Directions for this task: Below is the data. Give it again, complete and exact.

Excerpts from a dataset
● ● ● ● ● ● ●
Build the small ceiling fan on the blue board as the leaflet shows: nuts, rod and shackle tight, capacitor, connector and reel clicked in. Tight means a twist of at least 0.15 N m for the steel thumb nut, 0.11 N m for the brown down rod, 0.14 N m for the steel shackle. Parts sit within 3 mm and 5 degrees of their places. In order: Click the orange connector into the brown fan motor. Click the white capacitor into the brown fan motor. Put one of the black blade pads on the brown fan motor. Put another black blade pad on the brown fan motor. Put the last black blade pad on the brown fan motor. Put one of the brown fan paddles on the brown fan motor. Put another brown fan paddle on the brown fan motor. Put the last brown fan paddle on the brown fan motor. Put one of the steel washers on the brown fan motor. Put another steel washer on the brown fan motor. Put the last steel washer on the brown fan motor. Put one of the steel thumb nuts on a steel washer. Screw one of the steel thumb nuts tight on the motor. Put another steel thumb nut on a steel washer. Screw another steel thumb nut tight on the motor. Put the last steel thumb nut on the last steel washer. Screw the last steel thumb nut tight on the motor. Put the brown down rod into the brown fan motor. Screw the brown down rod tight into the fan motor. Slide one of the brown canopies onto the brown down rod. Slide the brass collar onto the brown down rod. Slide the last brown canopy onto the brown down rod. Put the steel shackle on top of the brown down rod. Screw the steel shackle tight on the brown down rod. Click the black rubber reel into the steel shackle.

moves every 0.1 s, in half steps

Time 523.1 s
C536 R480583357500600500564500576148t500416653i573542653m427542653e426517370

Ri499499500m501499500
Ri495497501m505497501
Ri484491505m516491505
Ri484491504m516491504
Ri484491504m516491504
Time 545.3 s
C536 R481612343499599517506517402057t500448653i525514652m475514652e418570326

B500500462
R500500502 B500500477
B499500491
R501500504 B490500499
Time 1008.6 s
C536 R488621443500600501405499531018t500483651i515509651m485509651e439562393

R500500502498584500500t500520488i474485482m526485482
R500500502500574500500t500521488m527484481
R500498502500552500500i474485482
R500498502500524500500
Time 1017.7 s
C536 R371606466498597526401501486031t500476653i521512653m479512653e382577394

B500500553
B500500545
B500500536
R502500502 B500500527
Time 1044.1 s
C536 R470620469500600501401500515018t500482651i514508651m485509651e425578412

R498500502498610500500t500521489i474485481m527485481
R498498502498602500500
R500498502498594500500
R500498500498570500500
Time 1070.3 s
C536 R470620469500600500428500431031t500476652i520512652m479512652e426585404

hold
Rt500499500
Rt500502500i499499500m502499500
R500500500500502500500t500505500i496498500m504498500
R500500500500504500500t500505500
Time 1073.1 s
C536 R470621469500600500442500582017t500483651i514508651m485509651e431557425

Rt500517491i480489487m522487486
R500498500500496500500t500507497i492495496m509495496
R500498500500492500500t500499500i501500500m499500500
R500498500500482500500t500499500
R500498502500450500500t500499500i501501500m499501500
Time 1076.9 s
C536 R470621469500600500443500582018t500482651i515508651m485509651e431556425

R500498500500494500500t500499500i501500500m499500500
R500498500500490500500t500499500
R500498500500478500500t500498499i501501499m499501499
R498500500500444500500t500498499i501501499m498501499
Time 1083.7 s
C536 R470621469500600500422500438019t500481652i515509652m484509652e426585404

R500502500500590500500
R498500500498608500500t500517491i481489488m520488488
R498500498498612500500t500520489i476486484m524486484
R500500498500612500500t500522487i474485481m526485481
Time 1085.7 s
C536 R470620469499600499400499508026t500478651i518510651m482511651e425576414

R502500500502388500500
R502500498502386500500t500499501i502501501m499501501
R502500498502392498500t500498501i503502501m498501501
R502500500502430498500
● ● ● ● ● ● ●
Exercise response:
Build the small ceiling fan on the blue board as the leaflet shows: nuts, rod and shackle tight, capacitor, connector and reel clicked in. Tight means a twist of at least 0.15 N m for the steel thumb nut, 0.11 N m for the brown down rod, 0.14 N m for the steel shackle. Parts sit within 3 mm and 5 degrees of their places. In order: Click the orange connector into the brown fan motor. Click the white capacitor into the brown fan motor. Put one of the black blade pads on the brown fan motor. Put another black blade pad on the brown fan motor. Put the last black blade pad on the brown fan motor. Put one of the brown fan paddles on the brown fan motor. Put another brown fan paddle on the brown fan motor. Put the last brown fan paddle on the brown fan motor. Put one of the steel washers on the brown fan motor. Put another steel washer on the brown fan motor. Put the last steel washer on the brown fan motor. Put one of the steel thumb nuts on a steel washer. Screw one of the steel thumb nuts tight on the motor. Put another steel thumb nut on a steel washer. Screw another steel thumb nut tight on the motor. Put the last steel thumb nut on the last steel washer. Screw the last steel thumb nut tight on the motor. Put the brown down rod into the brown fan motor. Screw the brown down rod tight into the fan motor. Slide one of the brown canopies onto the brown down rod. Slide the brass collar onto the brown down rod. Slide the last brown canopy onto the brown down rod. Put the steel shackle on top of the brown down rod. Screw the steel shackle tight on the brown down rod. Click the black rubber reel into the steel shackle.

moves every 0.1 s, in half steps

Time 523.1 s
C536 R480583357500600500564500576148t500416653i573542653m427542653e426517370

Ri499499500m501499500
Ri495497501m505497501
Ri484491505m516491505
Ri484491504m516491504
Ri484491504m516491504
Time 545.3 s
C536 R481612343499599517506517402057t500448653i525514652m475514652e418570326

B500500462
R500500502 B500500477
B499500491
R501500504 B490500499
Time 1008.6 s
C536 R488621443500600501405499531018t500483651i515509651m485509651e439562393

R500500502498584500500t500520488i474485482m526485482
R500500502500574500500t500521488m527484481
R500498502500552500500i474485482
R500498502500524500500
Time 1017.7 s
C536 R371606466498597526401501486031t500476653i521512653m479512653e382577394

B500500553
B500500545
B500500536
R502500502 B500500527
Time 1044.1 s
C536 R470620469500600501401500515018t500482651i514508651m485509651e425578412

R498500502498610500500t500521489i474485481m527485481
R498498502498602500500
R500498502498594500500
R500498500498570500500
Time 1070.3 s
C536 R470620469500600500428500431031t500476652i520512652m479512652e426585404

hold
Rt500499500
Rt500502500i499499500m502499500
R500500500500502500500t500505500i496498500m504498500
R500500500500504500500t500505500
Time 1073.1 s
C536 R470621469500600500442500582017t500483651i514508651m485509651e431557425

Rt500517491i480489487m522487486
R500498500500496500500t500507497i492495496m509495496
R500498500500492500500t500499500i501500500m499500500
R500498500500482500500t500499500
R500498502500450500500t500499500i501501500m499501500
Time 1076.9 s
C536 R470621469500600500443500582018t500482651i515508651m485509651e431556425

R500498500500494500500t500499500i501500500m499500500
R500498500500490500500t500499500
R500498500500478500500t500498499i501501499m499501499
R498500500500444500500t500498499i501501499m498501499
Time 1083.7 s
C536 R470621469500600500422500438019t500481652i515509652m484509652e426585404

R500502500500590500500
R498500500498608500500t500517491i481489488m520488488
R498500498498612500500t500520489i476486484m524486484
R500500498500612500500t500522487i474485481m526485481
Time 1085.7 s
C536 R470620469499600499400499508026t500478651i518510651m482511651e425576414

R502500500502388500500
R502500498502386500500t500499501i502501501m499501501
R502500498502392498500t500498501i503502501m498501501
R502500500502430498500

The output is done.